Thursday 16th May 2024

The FTT has recently issued its decision in a case involving the acquisition of a residential property by a company from its director and whether it was for the purpose of its property development trade.

In Investment and Securities Trust Ltd v HMRC [2024 UKFTT 230 TC], IST had claimed property development trade relief from ATED and the higher rate of SDLT.  HMRC subsequently issued IST with assessments to additional SDLT [15% instead of 7%] and closure notices in respect of ATED returns as the result of an option agreement to purchase the property.

The property owner and occupier was a director of IST. In 2014, the property was in a state of disrepair and would have required a substantial outlay of funds to refurbish.
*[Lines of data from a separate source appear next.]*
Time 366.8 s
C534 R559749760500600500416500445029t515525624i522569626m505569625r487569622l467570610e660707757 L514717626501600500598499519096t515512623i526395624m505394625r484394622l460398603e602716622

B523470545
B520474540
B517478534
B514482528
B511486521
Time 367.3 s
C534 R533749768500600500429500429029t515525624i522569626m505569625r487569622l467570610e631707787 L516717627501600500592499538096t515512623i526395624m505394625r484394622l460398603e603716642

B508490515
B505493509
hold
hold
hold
Given this and the director’s financial situation and health issues, she decided to sell the property.

IST decided it should acquire the property as it represented a good development opportunity with a redevelopment conversion adding significant value to the property. However, IST did not have the funds to purchase the property outright and did not want to finance the purchase with debt as the property would not have generated any income during the lengthy planning phase.
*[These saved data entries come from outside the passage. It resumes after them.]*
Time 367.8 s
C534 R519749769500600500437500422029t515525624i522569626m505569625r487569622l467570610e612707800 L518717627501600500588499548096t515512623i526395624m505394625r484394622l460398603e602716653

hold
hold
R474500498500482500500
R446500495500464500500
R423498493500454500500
An option agreement was proposed for the purchase which set the exercise price at the open market price of the property, being £9,300,000 and an option premium of £4,650,000. IST considered that unless it paid some money upfront, the director would have sold the property on the open market.
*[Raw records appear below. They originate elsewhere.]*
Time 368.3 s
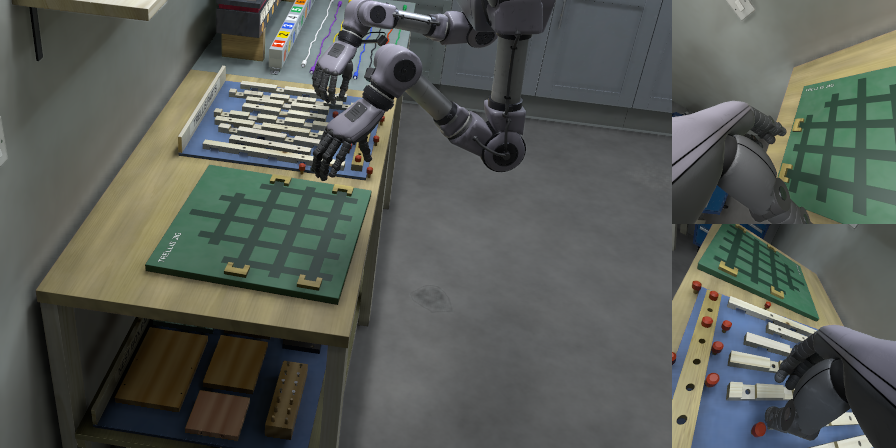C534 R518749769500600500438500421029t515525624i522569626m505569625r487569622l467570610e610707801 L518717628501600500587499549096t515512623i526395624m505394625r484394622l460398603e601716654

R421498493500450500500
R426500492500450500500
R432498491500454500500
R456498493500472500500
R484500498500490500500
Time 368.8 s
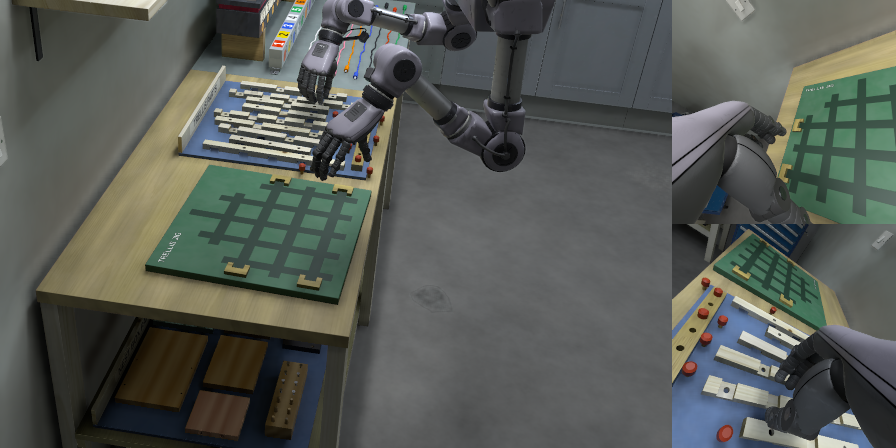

Given the option agreement, it was subsequently accepted by HMRC that incorrect amounts of ATED had been charged in the three closure notices which should have referred to the option premium of £4,650,000 rather than the full exercise price of £9,300,000.

IST maintained that it was clear from the evidence that IST’s property development trade was the exclusive purpose behind the purchase of the property.

Whilst HMRC accepted that IST had carried on a property development trade between March 2014 and January 2020, it did not accept that the property interest was held exclusively for the purpose of the property and development trade. It contended there were additional purposes for the purchase such that the pursuit of the property development trade was not an exclusive purpose. These other purposes were to give IST more time to raise funds for the purchase and development of the property; to assist with the director’s need for funds, to prevent the sale of the property to a third party and to provide the director with somewhere to live while she looked for a new home.

The issues before the FTT were whether (i) the option was acquired exclusively for the purpose of the property development trade, and (ii) was the director as a non qualifying individual permitted to occupy the property.

With regard to (i), the FTT agreed with HMRC and held that IST had three other purposes for acquiring the property via the option agreement which meant that its appeal failed as the property was not acquired “exclusively” for one of the specified purposes.

Given its decision on issue (i), the FTT held that it was not required to make a decision on whether the director was permitted to occupy the property. However, the FTT did decide that the option did not grant IST any possession over the property and did not give it the ability to influence or decide whether or not the director occupied the property. The director occupied the property as of right in her capacity as freeholder which then ceased in January 2020 when IST acquired the freehold and she moved out.

The FTT noted that HMRC had contended “that, by voluntarily entering into an agreement which allowed, or did not prevent, the occupation, the director was permitted to occupy the property”. However, the FTT did not find “any support for such an interpretation of “permitted” in established case law.  Whilst the taxpayer must show that it did not permit a “non-qualifying individual” to occupy the property, the director’s occupation of the property was as of right as the freeholder.  This was beyond IST’s control and so it cannot have permitted the occupation.

The FTT accordingly dismissed IST’s appeal, found that the acquisition of the option to purchase the property was chargeable to SDLT at the higher rate of 15%, and IST was not entitled to relief from ATED.